Der Epilog beinhaltet noch eine weitere Tragik. General Leopold Okulicki, Komorowskis Nachfolger als Chef der Landesarmee, gerät in sowjetische Haft, in der er 1946 verstirbt. In seinen – erst jüngst aufgefundenen – Haftnotizen begründet er, dass man die Rote Armee in einem aus eigener Kraft befreiten Warschau als Hausherr habe begrüßen wollen, um damit Verhandlungen zwischen der Exilregierung und Moskau auf gleicher Augenhöhe zu ermöglichen – und nebenbei die polnische Linke auszumanövrieren.                       

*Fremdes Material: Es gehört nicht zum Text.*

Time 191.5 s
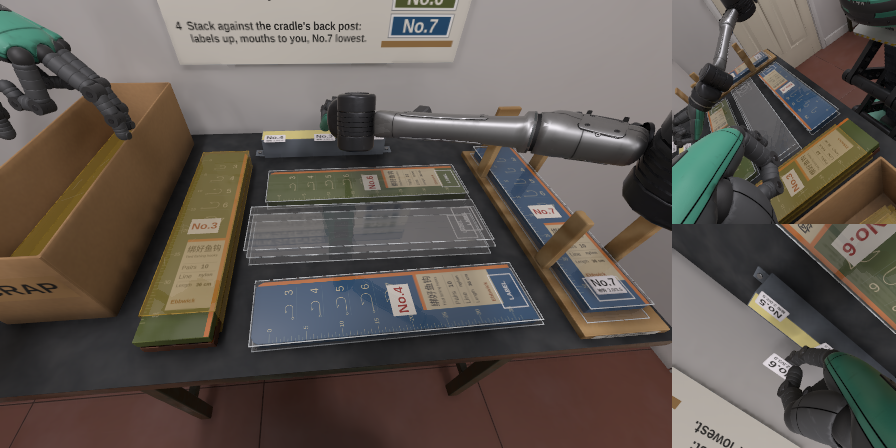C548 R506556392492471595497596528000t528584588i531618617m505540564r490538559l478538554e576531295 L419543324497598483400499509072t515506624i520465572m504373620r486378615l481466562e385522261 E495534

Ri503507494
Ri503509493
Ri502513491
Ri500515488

(Der Artikel erschien das erste Mal im ND vom 31.07.04. Wir danken dem Autoren für das Nachdrucksrecht. Zitate in den von der Redaktion eingefügten Kästen aus: Jan Ciechanowski, Zryw przed burzą (Polityka Nr. 31 v. 31.7.2004, S. 60-64; Übersetzung: Wulf Schade, Bochum)

 

“Die Regierung des polnischen Untergrundstaates hatte keinen eigenen Aufstand in Warschau vorgesehen. Kämpfe dort sollten nur im Rahmen eines allgemeinen Aufstandes im gesamten Land stattfinden (dieser Plan trug den Decknamen „Sturm“), der im Moment des Zusammenbruchs des III. Reiches ausbrechen sollte.”

 

“Im „März 1944 schloss General Bór-Komorowski die Hauptstadt aus dem Plan “Sturm“ aus, um Zerstörungen zu vermeiden und der Zivilbevölkerung Leiden zu ersparen. Von diesem Moment an wurden die Waffen, die man durch die britischen Abwürfe erhalten oder im Land illegal produziert hatte, hauptsächlich in die Gebiete östlich der Weichsel verlagert, wo die Hauptaktionen der Aktion „Sturm“ stattfinden sollten.”

 

“Wie später General Bór formulierte, „könne man nur durch Kampf den Willen eines Volkes nach Freiheit und Unabhängigkeit zeigen. Es ging um den Kampf um die Hauptstadt, die die Gesamtheit und die Zukunft repräsentierte: durch die Einnahme Warschaus vor ihrer Einnahme durch die Russen musste sich Rußland zu einem „entweder–oder“ entscheiden: entweder uns anerkennen, oder uns mit Gewalt vor den Augen der Welt vernichten.“”

 

“Die Führer im Land, die Warschau in den Kampf rissen, ließen sich hauptsächlich von Gründen politischer, ideologischer und militärischer Natur leiten. Sie meinten, dass die Beherrschung Warschaus durch die AK [Armia Krajowa-Landesarmee] das Recht der Londoner Regierung in den Augen der westlichen Alliierten sowie der Weltöffentlichkeit auf die Übernahme und Vertretung der Macht in Polen stärkt und der Welt bewusst macht, wer im Nachkriegspolen regieren muss: die rechtmäßige Regierung der Republik und nicht die von Stalin unterstützten Kommunisten.”

 

„Der Warschauer Aufstand war demnach militärisch gegen die Deutschen, aber politisch gegen die Sowjetunion gerichtet.“

 

“Man muss zugeben, dass sie [die Briten – d. Übers.] niemals Unterstützung für einen bewaffneten Aufstand versprochen hatten. Der gerade aus London am 30. Juli angekommene Hauptmann Jan Nowak-Jeziorański, Gesandter der AK, informierte die Landesführung, dass Warschau nicht mit bedeutenden Waffenabwürfen und der Sendung einer Fallschirmspringerbrigade aus England rechnen könne sowie dass „die Wirkung des Aufstandes und sein Einfluß auf die Regierungen und öffentlichen Meinungen der Verbündetetn wie ein ‚Sturm im Wasserglas sein’“ wird”.

 

“General Władysław Anders bezeichnete die Entscheidung der AK-Leitung als „unglücklich“. Die Ausrufung des Aufstandes in der Hauptstadt befand er „nicht nur als Dummheit, sondern als schweres Verbrechen“.”